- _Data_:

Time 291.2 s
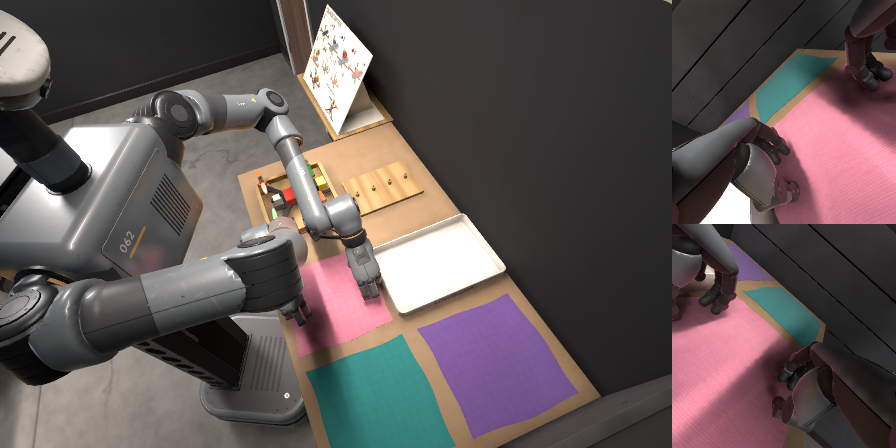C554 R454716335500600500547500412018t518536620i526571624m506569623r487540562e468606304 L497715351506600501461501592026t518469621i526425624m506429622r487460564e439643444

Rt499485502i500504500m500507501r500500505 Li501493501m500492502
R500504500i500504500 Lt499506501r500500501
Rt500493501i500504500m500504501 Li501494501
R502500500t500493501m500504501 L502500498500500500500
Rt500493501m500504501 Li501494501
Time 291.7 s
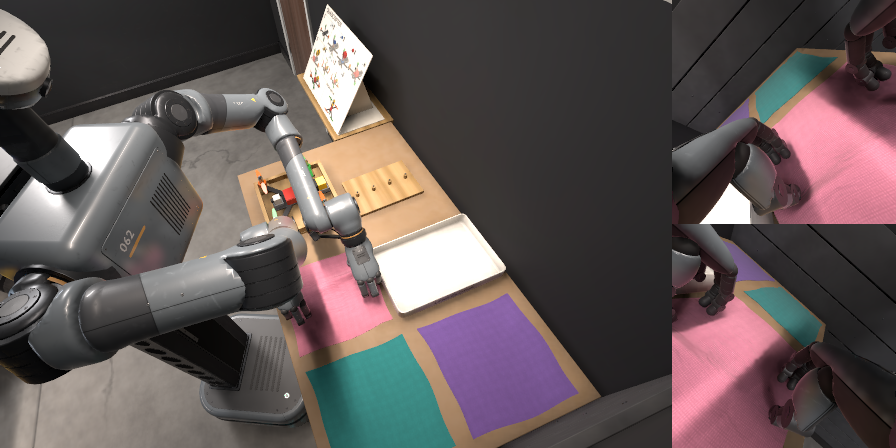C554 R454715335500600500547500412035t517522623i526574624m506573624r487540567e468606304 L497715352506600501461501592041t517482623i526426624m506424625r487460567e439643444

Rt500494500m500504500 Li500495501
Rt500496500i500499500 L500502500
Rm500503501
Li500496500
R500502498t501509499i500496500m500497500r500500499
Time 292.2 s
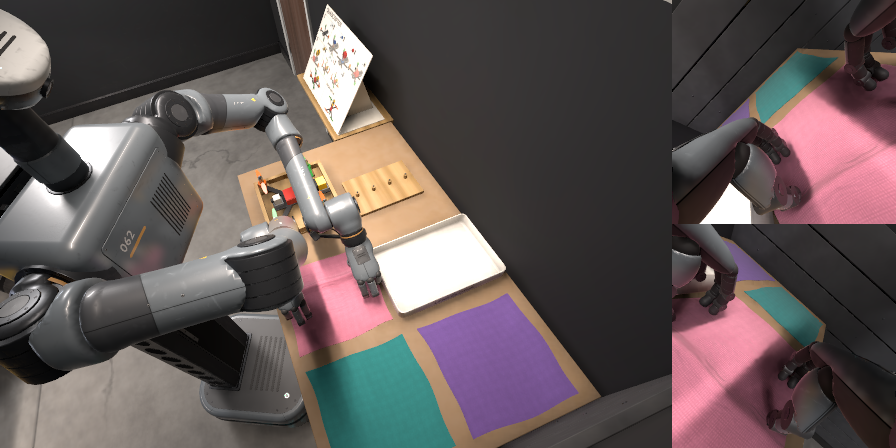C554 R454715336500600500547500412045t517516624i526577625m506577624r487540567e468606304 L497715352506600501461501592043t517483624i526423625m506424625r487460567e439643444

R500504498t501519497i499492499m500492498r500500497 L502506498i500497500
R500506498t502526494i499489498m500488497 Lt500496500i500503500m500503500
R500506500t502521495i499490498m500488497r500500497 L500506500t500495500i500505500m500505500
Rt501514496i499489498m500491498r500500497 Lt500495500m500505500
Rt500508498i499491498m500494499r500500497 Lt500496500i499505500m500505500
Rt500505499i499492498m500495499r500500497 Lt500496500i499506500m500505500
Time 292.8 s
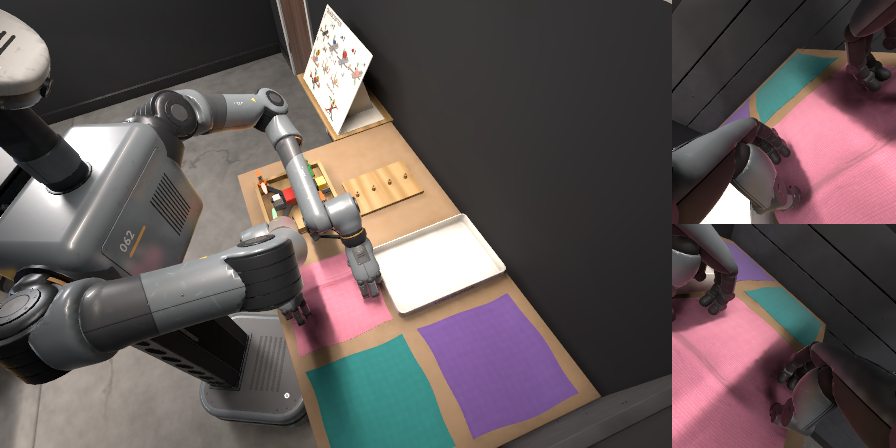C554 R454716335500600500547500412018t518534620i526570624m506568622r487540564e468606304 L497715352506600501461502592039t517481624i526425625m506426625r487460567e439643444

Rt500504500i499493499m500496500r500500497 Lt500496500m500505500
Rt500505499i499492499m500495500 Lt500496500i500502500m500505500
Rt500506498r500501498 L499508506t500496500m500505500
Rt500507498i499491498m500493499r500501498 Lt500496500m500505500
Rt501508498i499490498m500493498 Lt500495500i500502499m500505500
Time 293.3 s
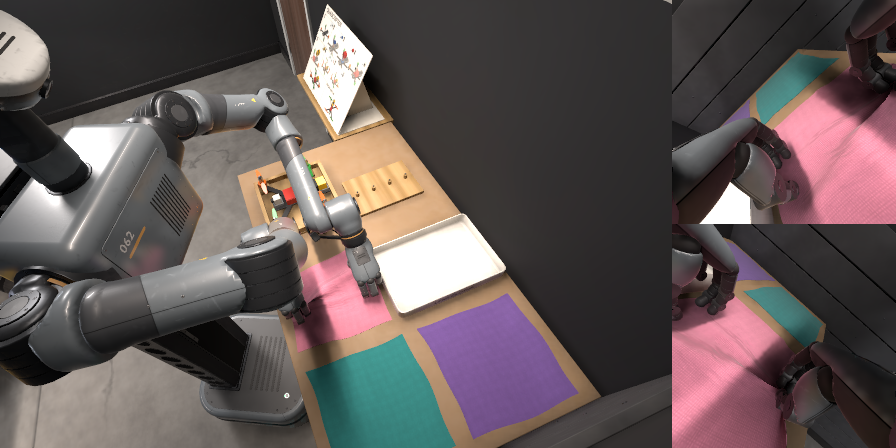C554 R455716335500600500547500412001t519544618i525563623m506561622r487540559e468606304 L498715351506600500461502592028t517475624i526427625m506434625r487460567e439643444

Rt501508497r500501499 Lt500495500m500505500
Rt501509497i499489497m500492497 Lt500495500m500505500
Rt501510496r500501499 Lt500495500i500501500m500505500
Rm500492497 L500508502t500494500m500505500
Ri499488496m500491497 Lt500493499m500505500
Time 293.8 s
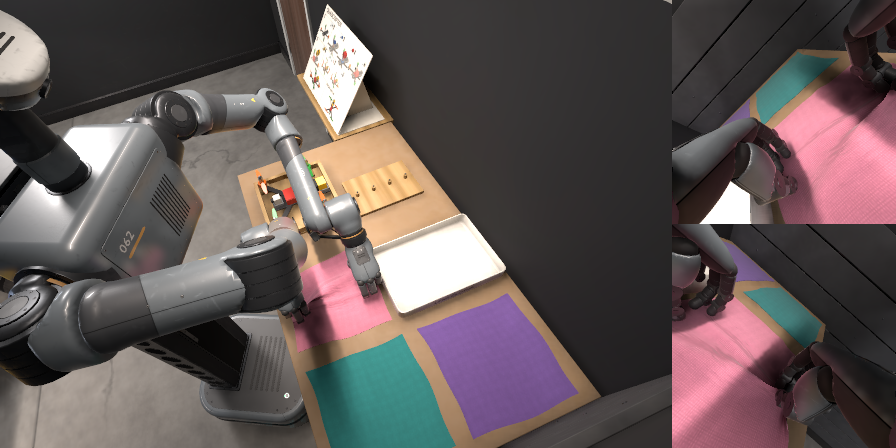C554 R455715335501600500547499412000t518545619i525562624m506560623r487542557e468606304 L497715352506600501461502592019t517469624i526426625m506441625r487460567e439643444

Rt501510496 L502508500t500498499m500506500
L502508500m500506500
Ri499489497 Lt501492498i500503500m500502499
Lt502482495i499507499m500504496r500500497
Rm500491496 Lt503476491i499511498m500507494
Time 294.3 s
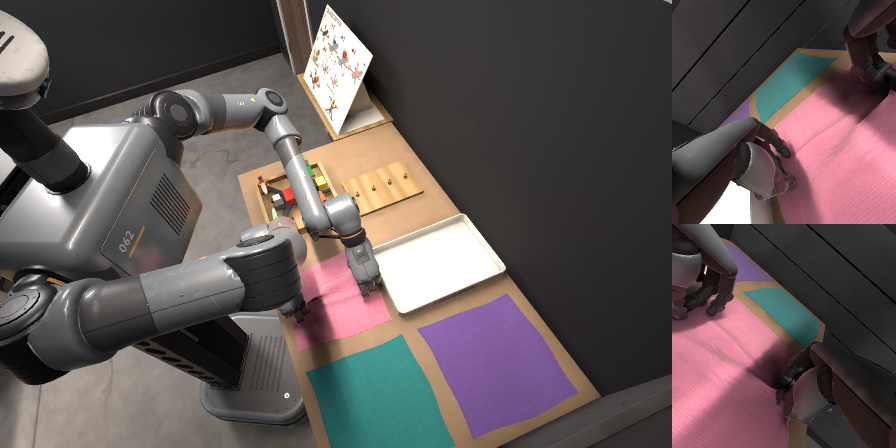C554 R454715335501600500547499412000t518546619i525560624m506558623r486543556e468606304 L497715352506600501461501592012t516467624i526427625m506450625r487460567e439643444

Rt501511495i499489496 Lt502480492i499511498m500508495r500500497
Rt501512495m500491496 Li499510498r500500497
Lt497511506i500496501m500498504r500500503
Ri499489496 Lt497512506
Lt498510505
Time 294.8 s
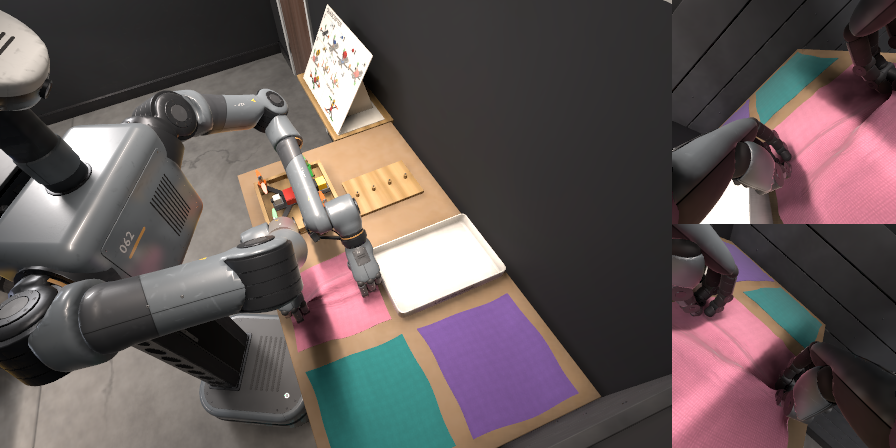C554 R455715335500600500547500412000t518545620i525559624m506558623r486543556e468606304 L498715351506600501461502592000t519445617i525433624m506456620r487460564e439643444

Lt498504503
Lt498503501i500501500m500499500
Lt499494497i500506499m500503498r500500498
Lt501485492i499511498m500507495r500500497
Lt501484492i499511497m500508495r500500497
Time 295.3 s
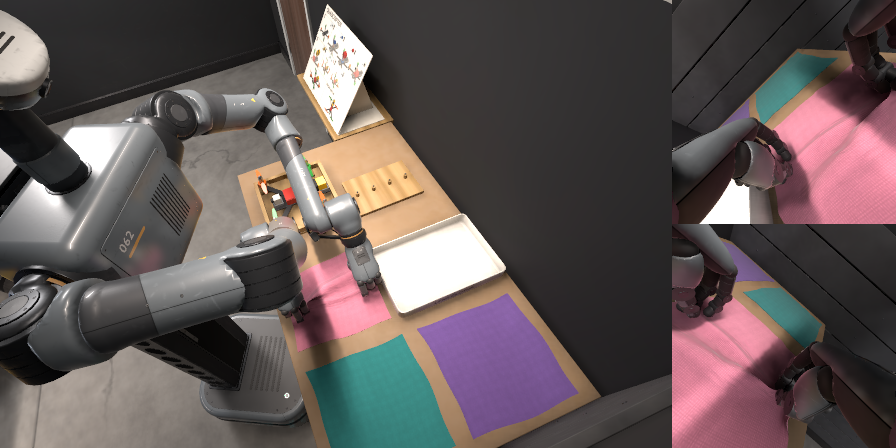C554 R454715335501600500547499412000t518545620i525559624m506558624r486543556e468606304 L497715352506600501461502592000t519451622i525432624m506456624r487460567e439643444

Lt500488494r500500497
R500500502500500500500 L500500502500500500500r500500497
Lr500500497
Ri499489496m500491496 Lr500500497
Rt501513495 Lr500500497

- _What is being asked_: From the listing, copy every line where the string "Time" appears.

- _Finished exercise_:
Time 291.2 s
Time 291.7 s
Time 292.2 s
Time 292.8 s
Time 293.3 s
Time 293.8 s
Time 294.3 s
Time 294.8 s
Time 295.3 s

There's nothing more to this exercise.